Lord Jesus, teach me to bend my knees before You starting today; let me bring back those vanishing gestures of kneeling and genuflection almost unknown these days among the people; we live in a clapping culture where we give so much emphasis on what our hands can do that only end up in manipulating everything and everyone, especially when we clap senselessly or ridiculously so often especially in our liturgical celebrations.
My dearest Jesus, teach me to exercise my powerful muscles of the legs and knees, to bend and kneel more often, to get low to the ground to remember my origins, to be humble before You, my Lord and my God.
As they were stoning Stephen, he called out, “Lord Jesus, receive my spirit.” Then he fell to his knees and cried out in a loud voice, “Lord, do not hold this sin against them”; and when he had said this, he fell asleep.
Acts 7:59-60
Photo by Mr. Red Santiago, January 2020.
Help me realize, dear Jesus, that it is in being humble before you like a child, kneeling before You when we truly find You, when You truly answer our prayers; very often, we come to You without looking at You, seeing only what You can give like those in the crowd who asked You to give them bread from heaven without realizing You are the bread Yourself whom we must receive. Because they have forgotten to kneel and bow low before in order to find You. Amen.
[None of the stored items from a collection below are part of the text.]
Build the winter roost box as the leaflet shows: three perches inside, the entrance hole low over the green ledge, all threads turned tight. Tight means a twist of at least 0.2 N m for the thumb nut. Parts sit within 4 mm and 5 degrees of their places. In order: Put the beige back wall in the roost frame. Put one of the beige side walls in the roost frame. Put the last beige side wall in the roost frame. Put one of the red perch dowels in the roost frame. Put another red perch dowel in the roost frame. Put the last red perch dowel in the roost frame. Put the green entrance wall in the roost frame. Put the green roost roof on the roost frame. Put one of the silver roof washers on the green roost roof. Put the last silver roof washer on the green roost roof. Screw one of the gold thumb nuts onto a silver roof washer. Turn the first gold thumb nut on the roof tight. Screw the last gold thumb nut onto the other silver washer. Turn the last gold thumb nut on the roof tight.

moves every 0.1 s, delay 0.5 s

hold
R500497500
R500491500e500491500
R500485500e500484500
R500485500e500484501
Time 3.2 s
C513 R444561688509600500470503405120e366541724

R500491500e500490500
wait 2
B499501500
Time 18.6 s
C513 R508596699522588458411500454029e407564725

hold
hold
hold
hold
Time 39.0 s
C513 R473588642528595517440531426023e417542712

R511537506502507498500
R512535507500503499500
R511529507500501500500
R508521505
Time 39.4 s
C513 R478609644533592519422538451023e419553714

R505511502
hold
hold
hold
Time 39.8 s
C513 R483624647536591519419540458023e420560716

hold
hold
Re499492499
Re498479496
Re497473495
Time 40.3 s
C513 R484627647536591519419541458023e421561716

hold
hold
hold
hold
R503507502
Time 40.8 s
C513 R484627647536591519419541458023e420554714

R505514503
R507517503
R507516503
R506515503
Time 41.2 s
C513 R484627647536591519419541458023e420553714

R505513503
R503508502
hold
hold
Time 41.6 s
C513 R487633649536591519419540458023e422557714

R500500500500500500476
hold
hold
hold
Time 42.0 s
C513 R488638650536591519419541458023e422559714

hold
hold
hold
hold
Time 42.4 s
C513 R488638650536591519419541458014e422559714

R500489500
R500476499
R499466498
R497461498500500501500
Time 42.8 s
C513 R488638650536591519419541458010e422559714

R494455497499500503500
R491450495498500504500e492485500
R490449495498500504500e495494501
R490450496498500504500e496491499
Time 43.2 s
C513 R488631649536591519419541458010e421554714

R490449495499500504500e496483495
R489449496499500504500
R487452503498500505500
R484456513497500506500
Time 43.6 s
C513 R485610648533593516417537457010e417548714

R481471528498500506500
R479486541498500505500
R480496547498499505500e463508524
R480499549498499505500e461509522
The Lord Is My Chef Easter Recipe for the Soul by Fr. Nicanor F. Lalog II Monday in the Third Week of Easter, 15 April 2024 Acts 6:8-15 ><]]]]'> + ><]]]]'> + ><]]]]'> John 6:22-29
Lord Jesus, it is said that our eyes are the windows of our soul; by merely looking into our eyes, we reveal what's inside us - fear and courage, doubts and certainties, questions and answers, anxieties and joys, hatred and love and hopes.
Your words today make me examine what is in our eyes when we look?
All those who sat in the Sanhedrin looked intently at him (Stephen) and saw that his face was like the face of an angel.
Acts 6:15
Lord Jesus, so many times troubles happen among us just because of the way we look at each other, or simply, the way we look at things when we take ordinary ones so seriously and look at the more important ones as so simple and ordinary; worst, O Lord, is when we keep on "looking" for You without looking at Your essence but merely looking at what You have and whatever You can give.
Teach us, dear Jesus, to focus our eyes into looking at Your lovely gaze filled with love and mercy, compassion and and kindness, the look of the eyes who truly care and see beyond what's on the surface. Amen.